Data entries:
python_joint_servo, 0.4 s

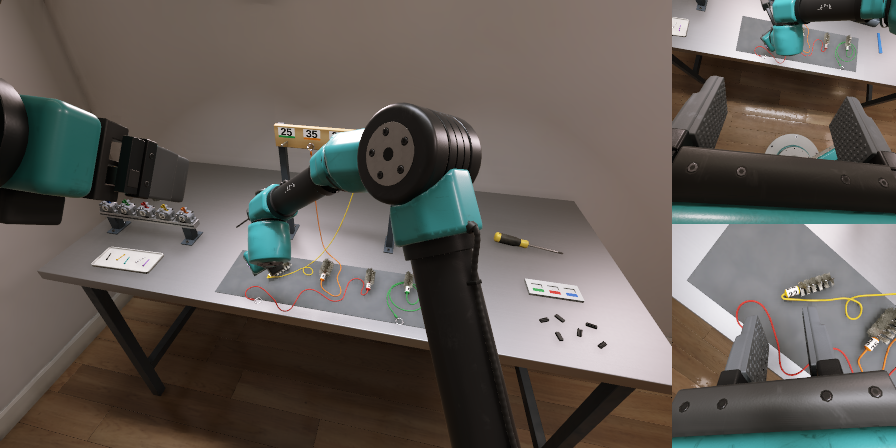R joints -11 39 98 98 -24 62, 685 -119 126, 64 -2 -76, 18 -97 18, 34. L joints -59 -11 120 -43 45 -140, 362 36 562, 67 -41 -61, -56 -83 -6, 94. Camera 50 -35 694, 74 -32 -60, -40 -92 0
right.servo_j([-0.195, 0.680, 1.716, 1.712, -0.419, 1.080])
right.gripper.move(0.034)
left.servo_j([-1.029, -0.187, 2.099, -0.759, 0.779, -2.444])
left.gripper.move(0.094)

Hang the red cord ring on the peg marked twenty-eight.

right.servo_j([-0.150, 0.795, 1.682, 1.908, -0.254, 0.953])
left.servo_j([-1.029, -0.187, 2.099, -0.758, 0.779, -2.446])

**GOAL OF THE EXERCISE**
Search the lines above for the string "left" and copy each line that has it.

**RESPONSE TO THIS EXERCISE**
left.servo_j([-1.029, -0.187, 2.099, -0.759, 0.779, -2.444])
left.gripper.move(0.094)
left.servo_j([-1.029, -0.187, 2.099, -0.758, 0.779, -2.446])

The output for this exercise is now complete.